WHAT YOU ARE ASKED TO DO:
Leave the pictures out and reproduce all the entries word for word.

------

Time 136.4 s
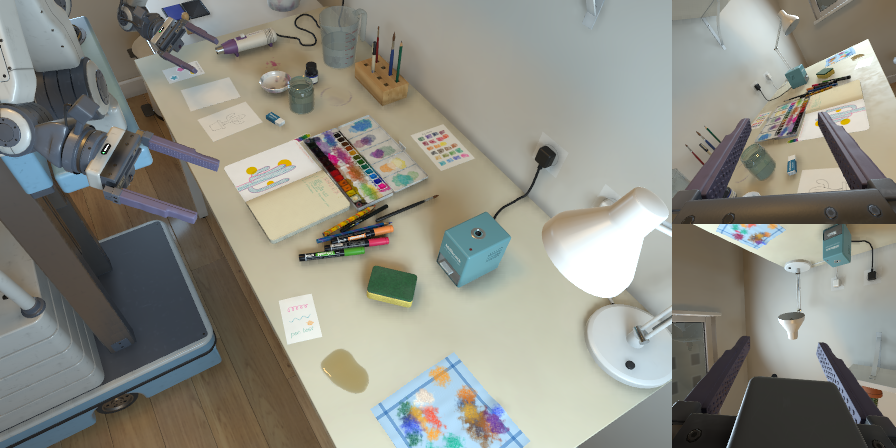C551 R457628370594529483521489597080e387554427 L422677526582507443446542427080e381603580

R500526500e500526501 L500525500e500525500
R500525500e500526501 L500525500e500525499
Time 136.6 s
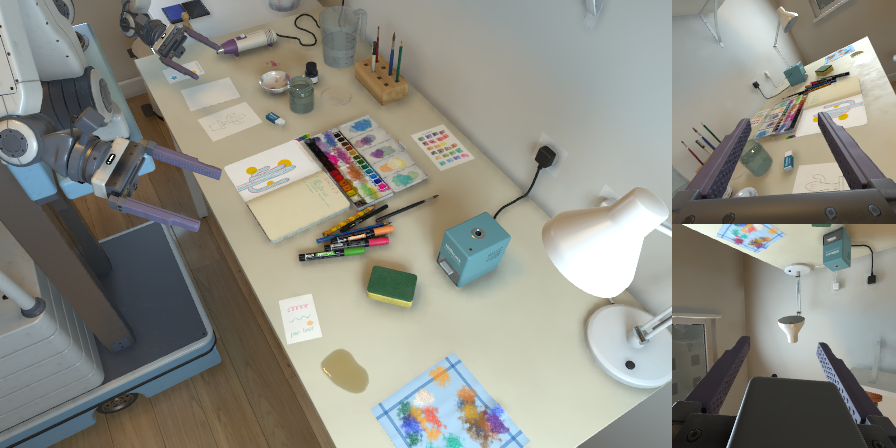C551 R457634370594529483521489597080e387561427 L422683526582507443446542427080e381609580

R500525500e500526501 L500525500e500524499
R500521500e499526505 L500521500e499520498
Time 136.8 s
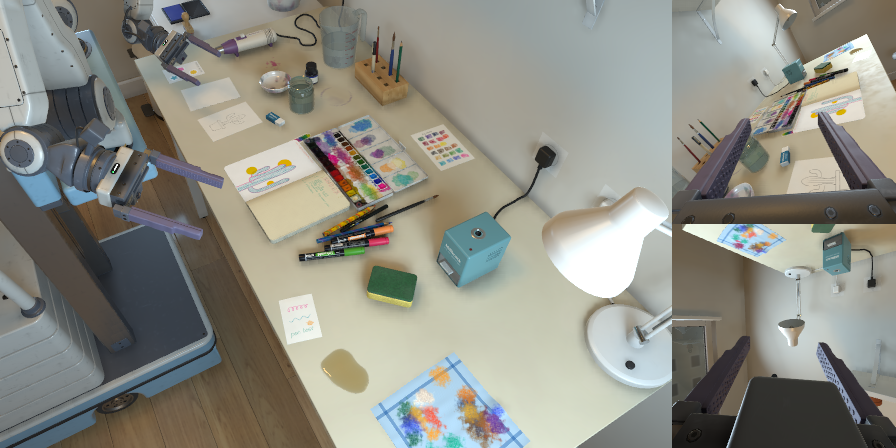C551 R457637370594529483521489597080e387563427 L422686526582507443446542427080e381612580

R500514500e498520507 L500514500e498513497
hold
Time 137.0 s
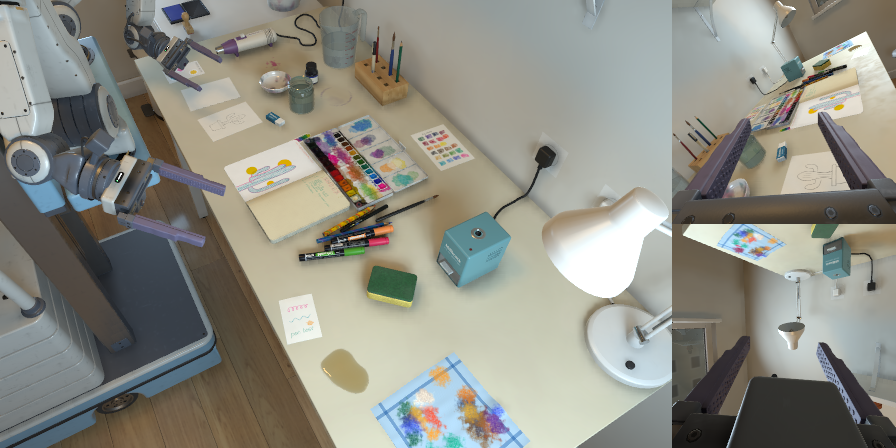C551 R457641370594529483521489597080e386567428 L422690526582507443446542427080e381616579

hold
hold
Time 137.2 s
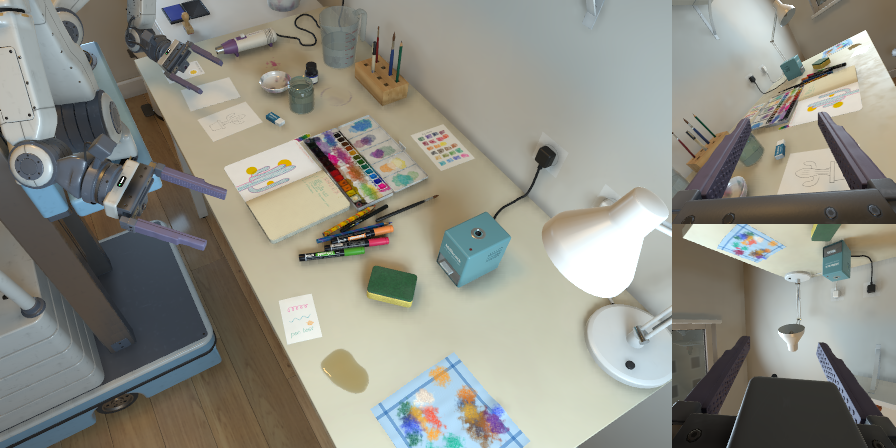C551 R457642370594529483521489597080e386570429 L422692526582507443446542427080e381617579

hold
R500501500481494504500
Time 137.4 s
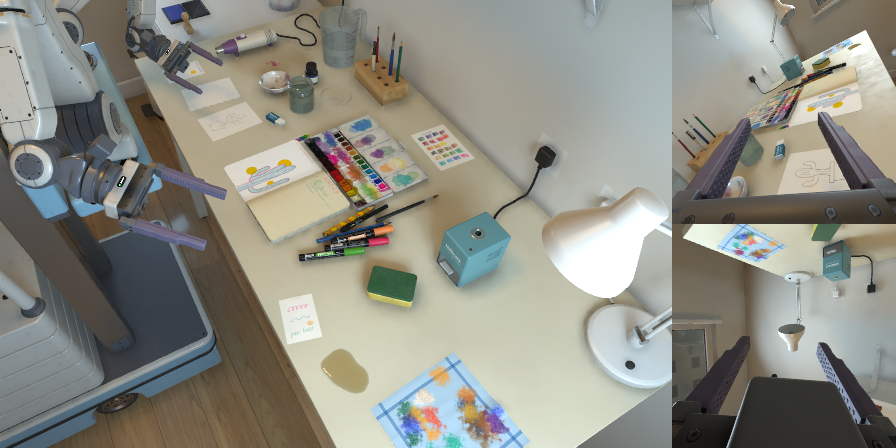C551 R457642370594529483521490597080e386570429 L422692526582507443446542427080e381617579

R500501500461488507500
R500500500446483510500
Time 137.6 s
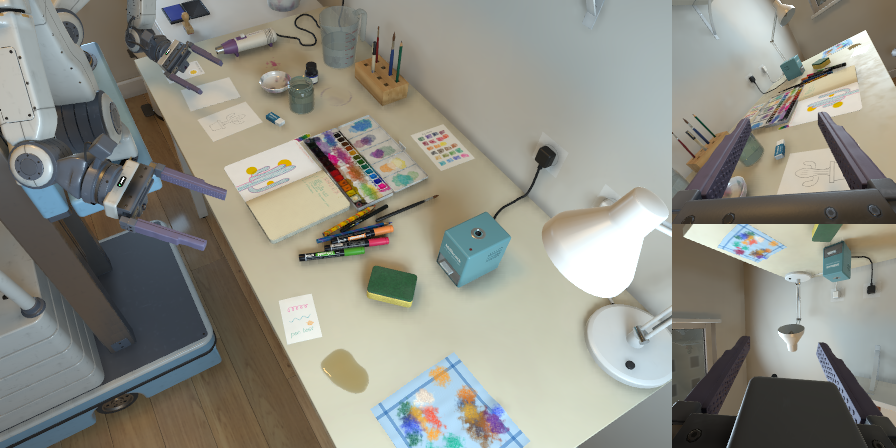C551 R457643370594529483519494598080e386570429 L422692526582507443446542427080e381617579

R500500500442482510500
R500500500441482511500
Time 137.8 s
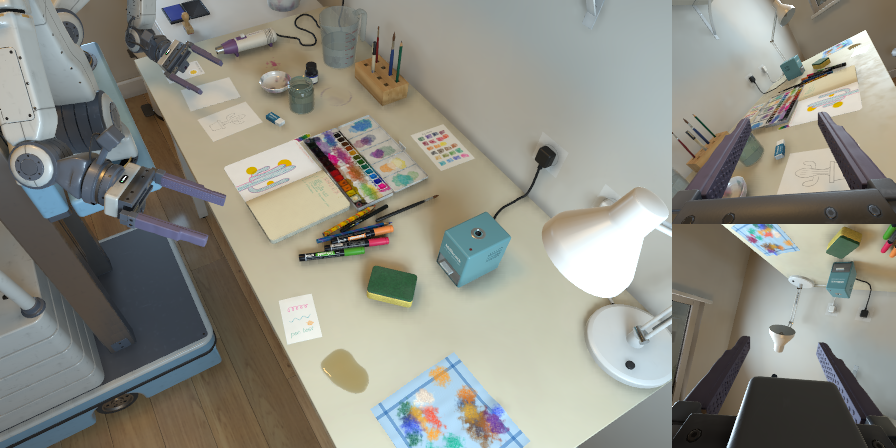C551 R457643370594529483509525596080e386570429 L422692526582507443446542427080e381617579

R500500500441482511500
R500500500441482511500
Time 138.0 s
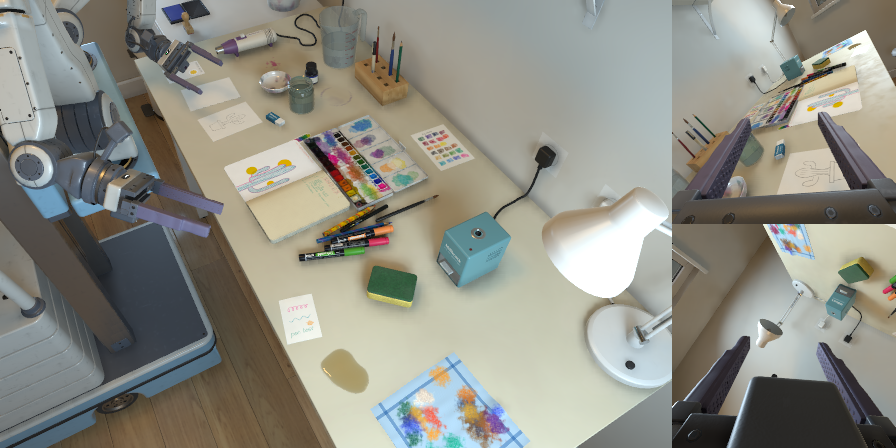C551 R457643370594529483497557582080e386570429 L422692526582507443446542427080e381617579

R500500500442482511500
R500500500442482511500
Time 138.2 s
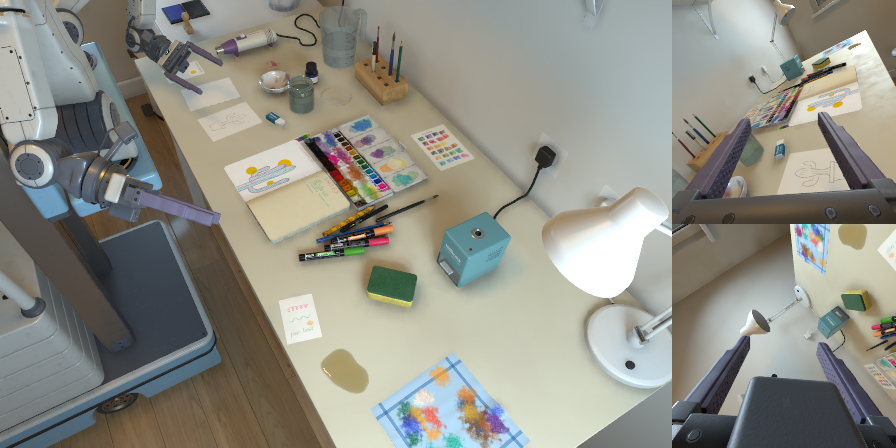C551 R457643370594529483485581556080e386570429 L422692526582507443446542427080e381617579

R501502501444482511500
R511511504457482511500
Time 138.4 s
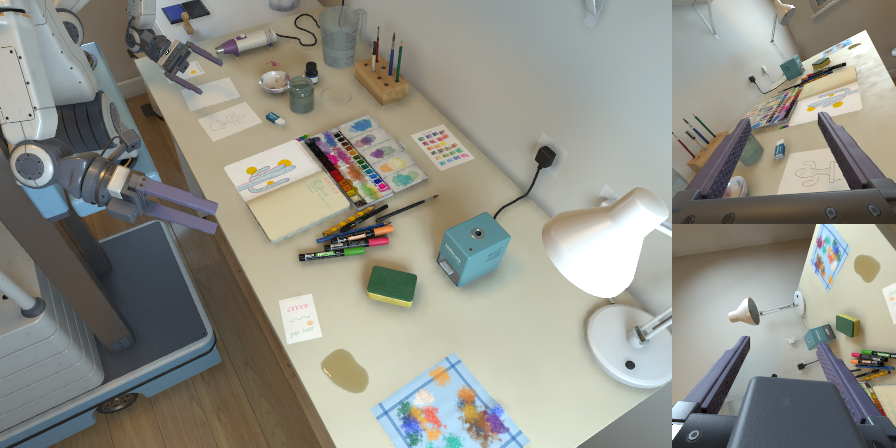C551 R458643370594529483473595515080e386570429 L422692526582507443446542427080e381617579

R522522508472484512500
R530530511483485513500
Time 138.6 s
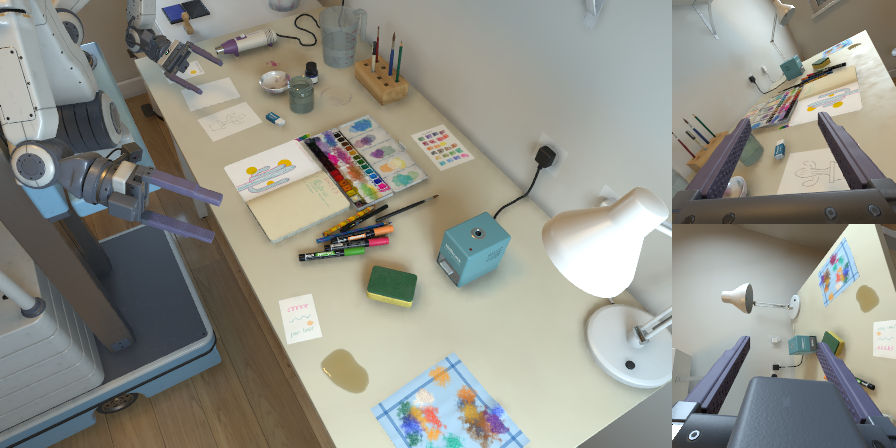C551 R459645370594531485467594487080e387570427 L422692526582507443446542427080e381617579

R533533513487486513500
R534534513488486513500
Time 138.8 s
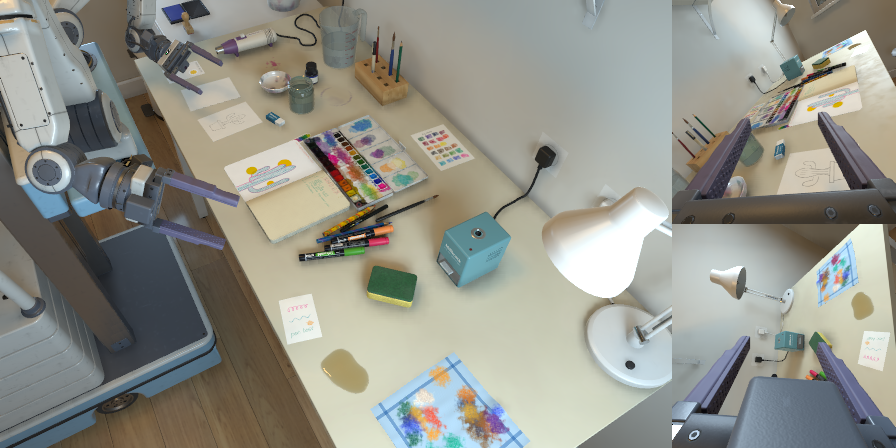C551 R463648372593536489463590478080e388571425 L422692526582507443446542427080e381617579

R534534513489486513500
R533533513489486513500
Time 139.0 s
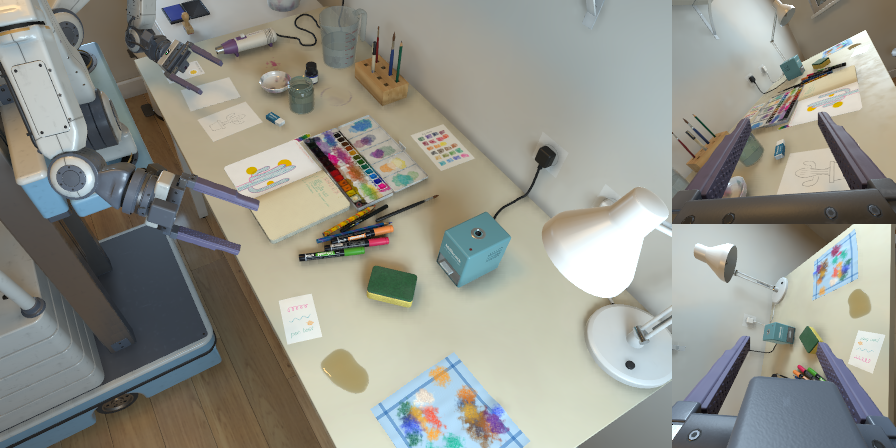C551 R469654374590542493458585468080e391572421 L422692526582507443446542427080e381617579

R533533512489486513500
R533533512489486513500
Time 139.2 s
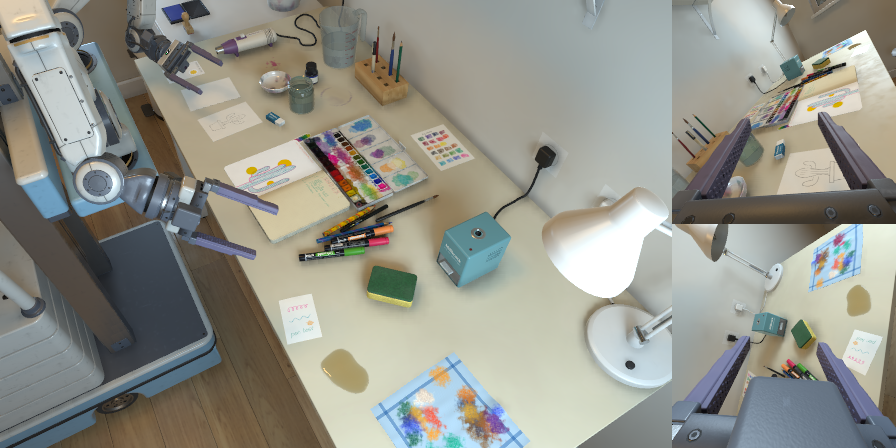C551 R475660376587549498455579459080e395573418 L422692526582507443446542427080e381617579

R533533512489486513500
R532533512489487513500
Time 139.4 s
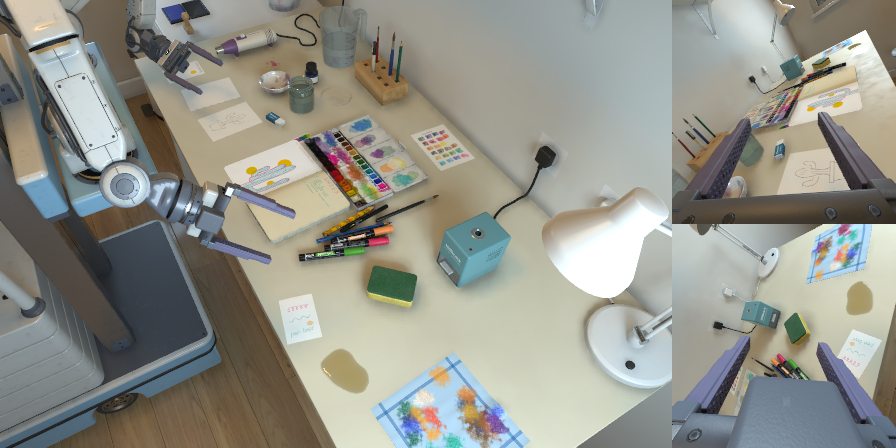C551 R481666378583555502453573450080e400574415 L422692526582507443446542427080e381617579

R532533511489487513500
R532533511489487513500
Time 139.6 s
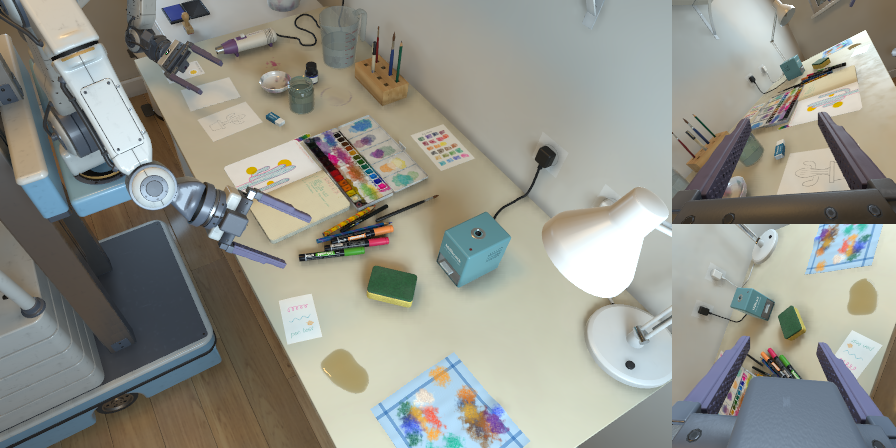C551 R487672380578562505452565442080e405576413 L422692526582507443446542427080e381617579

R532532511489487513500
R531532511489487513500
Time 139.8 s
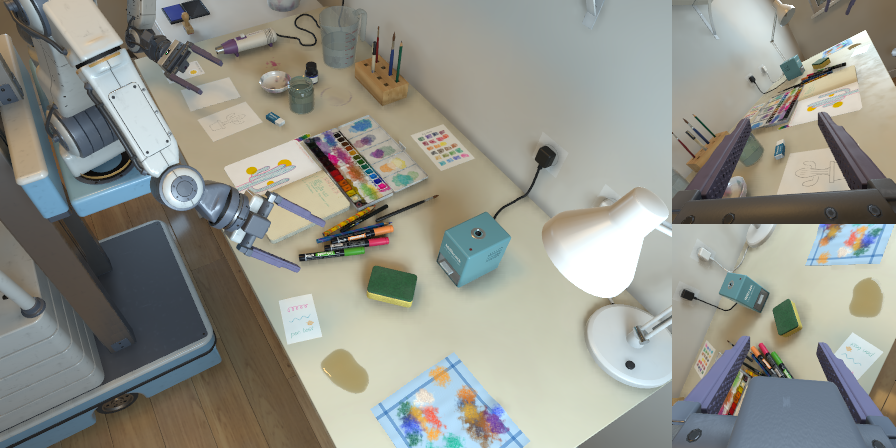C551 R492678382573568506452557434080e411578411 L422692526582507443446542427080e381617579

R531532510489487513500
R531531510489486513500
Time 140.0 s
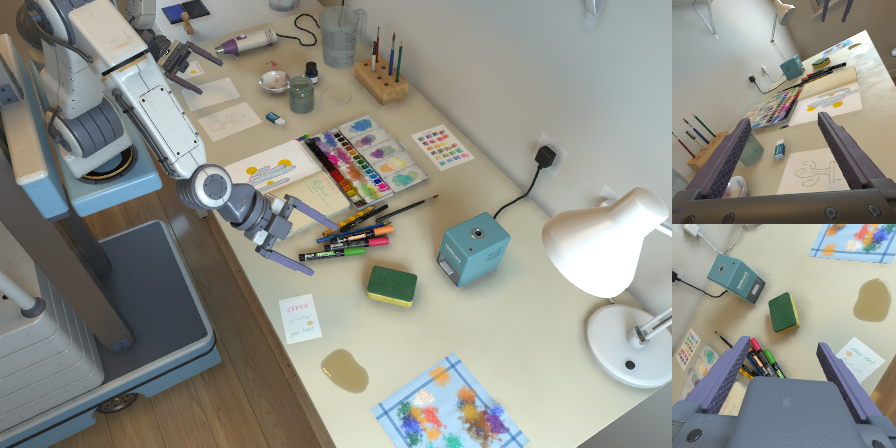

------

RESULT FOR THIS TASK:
Time 136.4 s
C551 R457628370594529483521489597080e387554427 L422677526582507443446542427080e381603580

R500526500e500526501 L500525500e500525500
R500525500e500526501 L500525500e500525499
Time 136.6 s
C551 R457634370594529483521489597080e387561427 L422683526582507443446542427080e381609580

R500525500e500526501 L500525500e500524499
R500521500e499526505 L500521500e499520498
Time 136.8 s
C551 R457637370594529483521489597080e387563427 L422686526582507443446542427080e381612580

R500514500e498520507 L500514500e498513497
hold
Time 137.0 s
C551 R457641370594529483521489597080e386567428 L422690526582507443446542427080e381616579

hold
hold
Time 137.2 s
C551 R457642370594529483521489597080e386570429 L422692526582507443446542427080e381617579

hold
R500501500481494504500
Time 137.4 s
C551 R457642370594529483521490597080e386570429 L422692526582507443446542427080e381617579

R500501500461488507500
R500500500446483510500
Time 137.6 s
C551 R457643370594529483519494598080e386570429 L422692526582507443446542427080e381617579

R500500500442482510500
R500500500441482511500
Time 137.8 s
C551 R457643370594529483509525596080e386570429 L422692526582507443446542427080e381617579

R500500500441482511500
R500500500441482511500
Time 138.0 s
C551 R457643370594529483497557582080e386570429 L422692526582507443446542427080e381617579

R500500500442482511500
R500500500442482511500
Time 138.2 s
C551 R457643370594529483485581556080e386570429 L422692526582507443446542427080e381617579

R501502501444482511500
R511511504457482511500
Time 138.4 s
C551 R458643370594529483473595515080e386570429 L422692526582507443446542427080e381617579

R522522508472484512500
R530530511483485513500
Time 138.6 s
C551 R459645370594531485467594487080e387570427 L422692526582507443446542427080e381617579

R533533513487486513500
R534534513488486513500
Time 138.8 s
C551 R463648372593536489463590478080e388571425 L422692526582507443446542427080e381617579

R534534513489486513500
R533533513489486513500
Time 139.0 s
C551 R469654374590542493458585468080e391572421 L422692526582507443446542427080e381617579

R533533512489486513500
R533533512489486513500
Time 139.2 s
C551 R475660376587549498455579459080e395573418 L422692526582507443446542427080e381617579

R533533512489486513500
R532533512489487513500
Time 139.4 s
C551 R481666378583555502453573450080e400574415 L422692526582507443446542427080e381617579

R532533511489487513500
R532533511489487513500
Time 139.6 s
C551 R487672380578562505452565442080e405576413 L422692526582507443446542427080e381617579

R532532511489487513500
R531532511489487513500
Time 139.8 s
C551 R492678382573568506452557434080e411578411 L422692526582507443446542427080e381617579

R531532510489487513500
R531531510489486513500
Time 140.0 s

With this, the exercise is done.